Valid Perfect Square

 

Given a positive integer num, write a function which returns True if num is a perfect square else False.

Note: Do not use any built-in library function such as sqrt.

Example 1:

Input: 16
Returns: True

 

Example 2:

Input: 14
Returns: False

 

Credits:
Special thanks to @elmirap for adding this problem and creating all test cases.

思路1：Binary Search, Accepted.

class Solution {
    public boolean isPerfectSquare(int num) {
        if(num < 0) throw new IllegalArgumentException("num must be positive");
        int start = 0; int end = num;
        while(start<=end){
            int mid = start+(end-start)/2;
            if(Math.pow(mid,2) == num){
                return true;
            } else if(Math.pow(mid,2) > num){
                end = mid-1;
            } else { // Math.pow(mid,2) < num;
                start = mid+1;
            }
        }
        return false;
    }
}

思路2：一种收缩上限的方法，那就是num/i，搜索1到sqrt（num）的上线，这里并没有用sqrt，而是用了除法。
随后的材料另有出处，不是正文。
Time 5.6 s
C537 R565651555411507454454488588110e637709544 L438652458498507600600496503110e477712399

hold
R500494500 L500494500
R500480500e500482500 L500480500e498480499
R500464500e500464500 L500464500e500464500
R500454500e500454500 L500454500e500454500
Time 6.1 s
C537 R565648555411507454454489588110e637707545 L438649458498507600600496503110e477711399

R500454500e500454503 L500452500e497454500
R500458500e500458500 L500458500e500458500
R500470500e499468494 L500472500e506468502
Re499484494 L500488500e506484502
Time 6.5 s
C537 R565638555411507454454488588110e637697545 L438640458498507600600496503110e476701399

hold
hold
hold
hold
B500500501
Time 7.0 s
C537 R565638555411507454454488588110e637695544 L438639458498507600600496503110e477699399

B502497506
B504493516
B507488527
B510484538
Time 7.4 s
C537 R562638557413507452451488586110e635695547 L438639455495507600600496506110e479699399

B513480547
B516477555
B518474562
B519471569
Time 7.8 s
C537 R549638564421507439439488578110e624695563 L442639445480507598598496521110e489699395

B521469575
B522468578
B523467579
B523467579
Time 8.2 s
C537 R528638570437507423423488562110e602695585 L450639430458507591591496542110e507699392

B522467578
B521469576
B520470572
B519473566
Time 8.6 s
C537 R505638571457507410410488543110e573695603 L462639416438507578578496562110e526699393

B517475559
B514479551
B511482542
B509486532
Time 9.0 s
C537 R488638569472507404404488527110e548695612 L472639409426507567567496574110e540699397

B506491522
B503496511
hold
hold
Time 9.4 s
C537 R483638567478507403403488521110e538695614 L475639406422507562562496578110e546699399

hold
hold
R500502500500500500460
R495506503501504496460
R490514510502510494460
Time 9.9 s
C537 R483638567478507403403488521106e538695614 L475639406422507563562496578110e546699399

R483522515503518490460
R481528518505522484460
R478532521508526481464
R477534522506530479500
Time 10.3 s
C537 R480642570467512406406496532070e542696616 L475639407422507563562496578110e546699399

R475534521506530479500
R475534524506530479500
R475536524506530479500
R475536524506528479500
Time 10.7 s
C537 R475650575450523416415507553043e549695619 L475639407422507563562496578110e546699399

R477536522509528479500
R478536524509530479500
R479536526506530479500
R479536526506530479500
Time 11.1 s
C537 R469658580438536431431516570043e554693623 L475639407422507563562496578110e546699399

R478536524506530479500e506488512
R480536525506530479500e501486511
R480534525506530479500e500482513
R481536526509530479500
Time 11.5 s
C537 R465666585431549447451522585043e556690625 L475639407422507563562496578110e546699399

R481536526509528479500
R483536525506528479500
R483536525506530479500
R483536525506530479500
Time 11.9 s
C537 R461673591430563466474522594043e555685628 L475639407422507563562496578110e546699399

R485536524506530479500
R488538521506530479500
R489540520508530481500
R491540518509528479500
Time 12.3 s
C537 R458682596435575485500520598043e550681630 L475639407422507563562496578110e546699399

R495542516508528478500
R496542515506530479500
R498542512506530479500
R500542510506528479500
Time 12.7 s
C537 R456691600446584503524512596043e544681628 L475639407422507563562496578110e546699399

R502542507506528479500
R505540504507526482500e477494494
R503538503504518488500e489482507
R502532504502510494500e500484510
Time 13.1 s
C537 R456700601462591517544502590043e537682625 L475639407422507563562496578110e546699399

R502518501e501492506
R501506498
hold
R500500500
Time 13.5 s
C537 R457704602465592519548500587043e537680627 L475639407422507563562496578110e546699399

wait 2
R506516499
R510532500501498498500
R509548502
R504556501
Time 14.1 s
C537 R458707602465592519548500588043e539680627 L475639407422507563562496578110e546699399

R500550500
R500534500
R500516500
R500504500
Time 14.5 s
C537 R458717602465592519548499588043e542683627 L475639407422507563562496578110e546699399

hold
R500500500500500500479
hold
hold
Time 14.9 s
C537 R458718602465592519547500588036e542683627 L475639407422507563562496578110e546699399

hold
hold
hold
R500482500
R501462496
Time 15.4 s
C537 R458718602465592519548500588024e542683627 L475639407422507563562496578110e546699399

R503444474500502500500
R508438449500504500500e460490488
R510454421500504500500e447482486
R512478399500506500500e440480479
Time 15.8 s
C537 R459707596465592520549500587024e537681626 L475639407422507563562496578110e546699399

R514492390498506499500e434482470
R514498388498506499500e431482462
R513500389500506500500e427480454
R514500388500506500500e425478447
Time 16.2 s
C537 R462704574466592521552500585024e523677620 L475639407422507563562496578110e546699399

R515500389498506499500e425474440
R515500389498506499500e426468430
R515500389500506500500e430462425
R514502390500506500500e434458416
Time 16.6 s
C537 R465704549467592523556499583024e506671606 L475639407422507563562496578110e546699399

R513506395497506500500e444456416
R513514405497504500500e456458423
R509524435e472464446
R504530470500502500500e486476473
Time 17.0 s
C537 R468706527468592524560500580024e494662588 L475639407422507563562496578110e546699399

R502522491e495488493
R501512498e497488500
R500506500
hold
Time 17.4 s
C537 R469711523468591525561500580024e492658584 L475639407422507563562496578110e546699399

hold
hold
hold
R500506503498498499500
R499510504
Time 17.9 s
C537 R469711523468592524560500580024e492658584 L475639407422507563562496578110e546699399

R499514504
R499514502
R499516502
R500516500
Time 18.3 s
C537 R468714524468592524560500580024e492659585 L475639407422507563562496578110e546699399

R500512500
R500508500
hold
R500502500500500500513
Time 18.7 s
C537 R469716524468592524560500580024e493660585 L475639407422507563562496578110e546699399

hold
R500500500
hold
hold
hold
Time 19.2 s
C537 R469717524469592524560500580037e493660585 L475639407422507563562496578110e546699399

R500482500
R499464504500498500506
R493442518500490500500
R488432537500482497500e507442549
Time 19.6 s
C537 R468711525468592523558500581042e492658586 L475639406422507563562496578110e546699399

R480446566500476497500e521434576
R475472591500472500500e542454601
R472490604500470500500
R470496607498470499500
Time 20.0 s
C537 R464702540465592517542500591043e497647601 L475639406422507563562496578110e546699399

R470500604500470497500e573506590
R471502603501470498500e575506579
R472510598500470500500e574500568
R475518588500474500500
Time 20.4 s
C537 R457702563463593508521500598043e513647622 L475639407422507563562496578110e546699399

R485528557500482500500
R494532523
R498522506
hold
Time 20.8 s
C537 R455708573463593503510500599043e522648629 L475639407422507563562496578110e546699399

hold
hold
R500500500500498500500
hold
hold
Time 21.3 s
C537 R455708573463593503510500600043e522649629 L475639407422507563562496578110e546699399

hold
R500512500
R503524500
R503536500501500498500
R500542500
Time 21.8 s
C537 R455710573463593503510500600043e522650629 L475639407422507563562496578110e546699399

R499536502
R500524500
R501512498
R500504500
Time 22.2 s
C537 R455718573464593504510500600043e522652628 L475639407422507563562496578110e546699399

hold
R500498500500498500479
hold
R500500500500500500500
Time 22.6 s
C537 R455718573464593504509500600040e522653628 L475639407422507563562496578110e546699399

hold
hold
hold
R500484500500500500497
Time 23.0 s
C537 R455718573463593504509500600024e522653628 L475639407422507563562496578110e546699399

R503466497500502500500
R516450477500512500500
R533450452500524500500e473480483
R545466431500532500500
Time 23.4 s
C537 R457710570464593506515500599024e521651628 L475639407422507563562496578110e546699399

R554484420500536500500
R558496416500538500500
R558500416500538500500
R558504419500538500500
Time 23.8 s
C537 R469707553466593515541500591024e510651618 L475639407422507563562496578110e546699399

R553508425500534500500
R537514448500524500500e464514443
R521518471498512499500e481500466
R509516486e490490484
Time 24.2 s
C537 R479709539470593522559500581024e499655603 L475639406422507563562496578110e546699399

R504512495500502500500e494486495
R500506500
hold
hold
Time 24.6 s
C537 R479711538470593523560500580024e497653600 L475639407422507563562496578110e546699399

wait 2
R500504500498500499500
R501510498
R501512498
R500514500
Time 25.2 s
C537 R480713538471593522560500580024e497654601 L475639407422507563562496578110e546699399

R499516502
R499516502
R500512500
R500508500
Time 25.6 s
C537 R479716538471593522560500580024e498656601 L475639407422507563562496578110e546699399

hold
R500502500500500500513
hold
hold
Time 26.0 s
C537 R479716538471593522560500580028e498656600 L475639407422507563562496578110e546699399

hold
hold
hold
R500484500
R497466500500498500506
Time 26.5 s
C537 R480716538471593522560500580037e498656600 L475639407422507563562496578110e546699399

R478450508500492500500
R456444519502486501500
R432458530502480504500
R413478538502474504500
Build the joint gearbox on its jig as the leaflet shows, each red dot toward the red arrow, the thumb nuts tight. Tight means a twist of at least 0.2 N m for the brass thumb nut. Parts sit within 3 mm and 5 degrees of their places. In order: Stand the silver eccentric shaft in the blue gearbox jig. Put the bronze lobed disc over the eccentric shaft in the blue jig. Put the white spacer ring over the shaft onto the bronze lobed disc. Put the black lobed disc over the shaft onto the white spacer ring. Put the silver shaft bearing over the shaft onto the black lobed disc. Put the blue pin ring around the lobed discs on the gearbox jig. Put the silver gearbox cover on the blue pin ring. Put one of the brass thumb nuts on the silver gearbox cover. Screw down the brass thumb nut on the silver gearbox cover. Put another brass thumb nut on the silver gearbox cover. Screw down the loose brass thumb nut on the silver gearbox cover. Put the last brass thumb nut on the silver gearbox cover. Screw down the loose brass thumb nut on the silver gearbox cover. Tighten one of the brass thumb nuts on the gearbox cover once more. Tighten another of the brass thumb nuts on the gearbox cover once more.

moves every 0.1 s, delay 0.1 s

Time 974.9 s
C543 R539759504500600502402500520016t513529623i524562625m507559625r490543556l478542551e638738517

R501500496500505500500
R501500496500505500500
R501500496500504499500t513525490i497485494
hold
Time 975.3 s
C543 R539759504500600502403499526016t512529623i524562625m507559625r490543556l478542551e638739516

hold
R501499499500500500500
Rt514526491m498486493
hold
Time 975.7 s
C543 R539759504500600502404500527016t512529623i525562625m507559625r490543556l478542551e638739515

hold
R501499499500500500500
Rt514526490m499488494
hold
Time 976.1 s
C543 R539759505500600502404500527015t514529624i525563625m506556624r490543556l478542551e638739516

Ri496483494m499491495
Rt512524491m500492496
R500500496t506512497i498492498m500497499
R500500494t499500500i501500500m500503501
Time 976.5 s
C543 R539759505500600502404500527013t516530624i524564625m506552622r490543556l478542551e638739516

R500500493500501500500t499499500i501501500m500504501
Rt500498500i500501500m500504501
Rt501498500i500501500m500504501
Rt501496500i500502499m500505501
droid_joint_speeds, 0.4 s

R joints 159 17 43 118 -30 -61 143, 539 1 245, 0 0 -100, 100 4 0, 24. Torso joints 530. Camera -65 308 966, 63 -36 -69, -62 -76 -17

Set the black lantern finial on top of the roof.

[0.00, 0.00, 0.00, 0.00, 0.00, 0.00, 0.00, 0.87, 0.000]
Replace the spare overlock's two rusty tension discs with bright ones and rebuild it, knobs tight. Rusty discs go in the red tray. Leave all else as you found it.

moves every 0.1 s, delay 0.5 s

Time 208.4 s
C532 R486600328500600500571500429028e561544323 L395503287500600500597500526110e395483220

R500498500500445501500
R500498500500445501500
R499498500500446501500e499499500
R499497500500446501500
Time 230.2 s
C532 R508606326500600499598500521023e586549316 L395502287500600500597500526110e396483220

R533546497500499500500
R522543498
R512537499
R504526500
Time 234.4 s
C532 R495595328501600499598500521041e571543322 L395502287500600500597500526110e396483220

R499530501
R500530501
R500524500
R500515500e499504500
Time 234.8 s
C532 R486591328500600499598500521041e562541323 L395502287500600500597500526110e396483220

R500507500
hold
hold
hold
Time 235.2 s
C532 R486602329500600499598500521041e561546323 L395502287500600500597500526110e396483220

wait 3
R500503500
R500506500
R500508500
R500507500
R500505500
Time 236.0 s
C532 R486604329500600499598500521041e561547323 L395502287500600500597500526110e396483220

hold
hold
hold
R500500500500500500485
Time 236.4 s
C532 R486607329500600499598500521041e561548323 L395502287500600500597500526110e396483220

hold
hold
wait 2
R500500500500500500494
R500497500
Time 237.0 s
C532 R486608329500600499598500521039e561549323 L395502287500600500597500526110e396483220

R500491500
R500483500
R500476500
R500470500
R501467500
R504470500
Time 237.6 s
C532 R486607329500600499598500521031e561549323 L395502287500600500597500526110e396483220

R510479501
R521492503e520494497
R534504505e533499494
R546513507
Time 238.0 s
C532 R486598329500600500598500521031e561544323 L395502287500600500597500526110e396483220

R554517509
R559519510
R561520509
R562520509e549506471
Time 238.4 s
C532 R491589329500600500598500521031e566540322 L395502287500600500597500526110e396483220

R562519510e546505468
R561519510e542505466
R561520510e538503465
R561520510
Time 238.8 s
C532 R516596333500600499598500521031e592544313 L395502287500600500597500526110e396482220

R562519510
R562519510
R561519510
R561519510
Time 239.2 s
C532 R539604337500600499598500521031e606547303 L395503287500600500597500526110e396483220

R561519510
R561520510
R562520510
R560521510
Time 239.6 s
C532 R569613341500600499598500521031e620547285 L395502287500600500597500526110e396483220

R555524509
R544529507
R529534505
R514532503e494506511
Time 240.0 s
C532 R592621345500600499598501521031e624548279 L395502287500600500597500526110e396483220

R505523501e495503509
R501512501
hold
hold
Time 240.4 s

很巧妙。

i<=num/i, 实际上i的取值范围是1~ sqrt(num);

class Solution {
    public boolean isPerfectSquare(int num) {
        if(num < 0) throw new IllegalArgumentException("Num must be positive");
        if(num == 0 || num == 1) return true;
        for(int i=1; i<=num/i; i++){
            if( i*i == num){
                return true;
            }
        }
        return false;
    }
}